Cette maladie, désignée sous le nom de toux de chenil, est une affection respiratoire contagieuse, caractérisée par une toux pouvant durer jusqu'à plusieurs semaines. Ce syndrome est dû à l'action d'un ensemble de micro-organismes (bactéries et virus). On le rencontre essentiellement dans des effectifs où sont rassemblés des chiens de diverses origines, mais parfois chez des animaux isolés, à la suite d'une exposition canine, par exemple. La principale bactérie responsable est Bordetella bronchiseptica. Elle intervient souvent parallèlement à une infection virale. L'état général du chien n'est pas dégradé : l'animal présente, après environ trois jours d'incubation, de la toux ainsi qu'un jetage nasal d'aspect plus ou moins purulent. Différents virus peuvent également être responsables d'une partie des symptômes. Le virus Parainfluenza est susceptible de provoquer une légère inflammation de la région rhinopharyngée, de même qu'une toux durant quelques jours. Ce virus est très contagieux. La maladie est alors transmissible aux chiens de l'entourage. Enfin, des mycoplasmes pourraient majorer l'action des autres micro-organismes, sans pour autant être responsables de l'apparition des symptômes lorsqu'ils agissent seuls.
La forme clinique la plus fréquente de la toux de chenil est une forme simple, caractérisée par une trachéo-bronchite. Cette dernière se traduit par une toux sèche, forte, quinteuse, non productive et persistante. Ces symptômes peuvent disparaître en moins d'une semaine ou persister quelques semaines dans les formes les plus graves. Sont souvent associées à cette toux des inflammations des conjonctives, des sinus, des amygdales et du pharynx. Mais la plupart du temps, l'état général du chien n'est pas affecté.

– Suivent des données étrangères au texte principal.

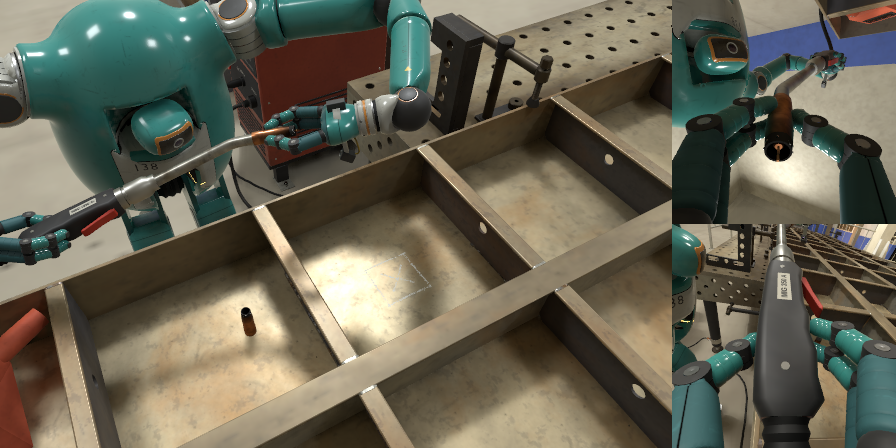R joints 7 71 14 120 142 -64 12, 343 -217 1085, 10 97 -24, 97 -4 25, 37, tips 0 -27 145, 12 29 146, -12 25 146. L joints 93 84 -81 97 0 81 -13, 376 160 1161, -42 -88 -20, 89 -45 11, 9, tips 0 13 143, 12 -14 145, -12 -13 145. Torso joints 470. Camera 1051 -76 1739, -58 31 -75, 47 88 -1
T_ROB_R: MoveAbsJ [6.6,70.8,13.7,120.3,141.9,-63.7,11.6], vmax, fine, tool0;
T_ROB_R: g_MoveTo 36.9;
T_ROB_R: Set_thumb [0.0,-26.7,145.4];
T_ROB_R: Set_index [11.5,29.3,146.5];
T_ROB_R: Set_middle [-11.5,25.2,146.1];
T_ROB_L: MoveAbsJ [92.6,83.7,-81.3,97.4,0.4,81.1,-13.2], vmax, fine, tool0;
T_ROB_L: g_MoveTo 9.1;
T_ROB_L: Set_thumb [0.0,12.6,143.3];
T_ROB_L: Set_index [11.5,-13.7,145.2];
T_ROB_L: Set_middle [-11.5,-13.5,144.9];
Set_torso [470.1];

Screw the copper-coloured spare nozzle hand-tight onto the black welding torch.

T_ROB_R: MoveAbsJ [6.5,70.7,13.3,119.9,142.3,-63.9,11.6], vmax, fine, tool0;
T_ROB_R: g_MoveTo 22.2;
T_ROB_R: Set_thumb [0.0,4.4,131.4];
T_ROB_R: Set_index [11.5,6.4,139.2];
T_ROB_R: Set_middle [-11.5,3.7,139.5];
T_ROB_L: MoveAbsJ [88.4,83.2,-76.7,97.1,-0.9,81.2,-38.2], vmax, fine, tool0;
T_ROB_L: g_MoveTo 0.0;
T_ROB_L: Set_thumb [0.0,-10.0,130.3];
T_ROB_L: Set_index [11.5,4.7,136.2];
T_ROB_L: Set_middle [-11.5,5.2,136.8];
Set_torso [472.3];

Plus rarement, des chiens dont les défenses immunitaires sont diminuées sont susceptibles de développer une forme plus grave, se traduisant par l'apparition d'une pneumonie, associée à une atteinte de l'état général (abattement, anorexie, fièvre...). L'évolution est relativement longue sur quelques semaines.
Diagnostic et traitement
Le diagnostic est plus aisé à établir au sein d'un effectif que sur un animal isolé. On pense notamment à un syndrome toux de chenil lorsqu'on est en présence d'une toux contagieuse, correspondant à la description précitée. Le diagnostic de laboratoire peut alors être utilisé dans le but de mettre en évidence les agents responsables, et par là même de pouvoir adapter au mieux le traitement. Il est possible de prélever un échantillon de sécrétions nasales afin d'y rechercher des virus et des bactéries. Par contre, lorsque l'on rencontre un cas isolé, il faut rechercher la présence éventuelle d'autres affections susceptibles d'entraîner les mêmes symptômes, avant de conclure à un syndrome toux de chenil.

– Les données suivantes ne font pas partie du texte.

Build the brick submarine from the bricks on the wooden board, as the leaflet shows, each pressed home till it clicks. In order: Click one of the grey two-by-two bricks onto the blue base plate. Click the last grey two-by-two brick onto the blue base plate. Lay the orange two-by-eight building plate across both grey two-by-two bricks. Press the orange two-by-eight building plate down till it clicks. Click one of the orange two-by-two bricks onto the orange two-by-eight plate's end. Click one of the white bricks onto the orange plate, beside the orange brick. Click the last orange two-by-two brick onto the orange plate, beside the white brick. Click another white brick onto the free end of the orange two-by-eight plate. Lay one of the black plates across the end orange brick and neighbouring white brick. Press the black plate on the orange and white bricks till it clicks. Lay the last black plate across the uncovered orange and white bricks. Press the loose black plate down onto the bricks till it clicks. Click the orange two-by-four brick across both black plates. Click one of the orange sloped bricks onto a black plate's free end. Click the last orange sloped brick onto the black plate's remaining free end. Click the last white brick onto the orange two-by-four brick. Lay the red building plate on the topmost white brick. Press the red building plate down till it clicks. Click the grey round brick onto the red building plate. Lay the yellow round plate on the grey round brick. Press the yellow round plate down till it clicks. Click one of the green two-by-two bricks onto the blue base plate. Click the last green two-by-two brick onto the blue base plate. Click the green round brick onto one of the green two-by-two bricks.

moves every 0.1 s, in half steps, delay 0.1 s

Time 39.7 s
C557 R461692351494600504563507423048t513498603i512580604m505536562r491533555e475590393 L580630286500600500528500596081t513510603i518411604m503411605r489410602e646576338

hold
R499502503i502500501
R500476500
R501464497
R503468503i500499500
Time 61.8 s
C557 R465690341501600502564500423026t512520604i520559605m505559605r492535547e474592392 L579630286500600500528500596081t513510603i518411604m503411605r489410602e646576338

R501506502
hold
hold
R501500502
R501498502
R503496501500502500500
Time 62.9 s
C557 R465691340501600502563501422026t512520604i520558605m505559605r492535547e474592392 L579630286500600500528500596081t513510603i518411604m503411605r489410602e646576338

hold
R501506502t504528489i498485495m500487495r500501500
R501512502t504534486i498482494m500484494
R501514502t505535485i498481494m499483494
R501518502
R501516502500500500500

Le recours aux examens de laboratoire n'a alors qu'un intérêt limité pour la mise en oeuvre d'un traitement. Le traitement médical fait appel à une antibiothérapie sous forme d'aérosols, seule efficace. Si l'on agit moins de 48 heures après l'apparition des premiers symptômes, on peut envisager l'injection de sérums dirigés contre les principaux agents responsables du syndrome. Pour améliorer le confort du chien, on fait également appel aux antitussifs. La mise en place de mesures prophylactiques limite le risque d'apparition de ce syndrome. L'organisation des locaux joue d'ailleurs un grand rôle dans ce domaine ; les chiens doivent disposer d'une aire extérieure et d'un local dont la température est globalement constante. La désinfection des locaux doit en outre être facile. Les mesures de quarantaine permettent de surveiller l'état de santé des animaux que l'on souhaite introduire au sein de l'effectif, et il est envisageable d'instaurer des mesures vaccinales. Différents vaccins existent, mais leur efficacité est relativement variable.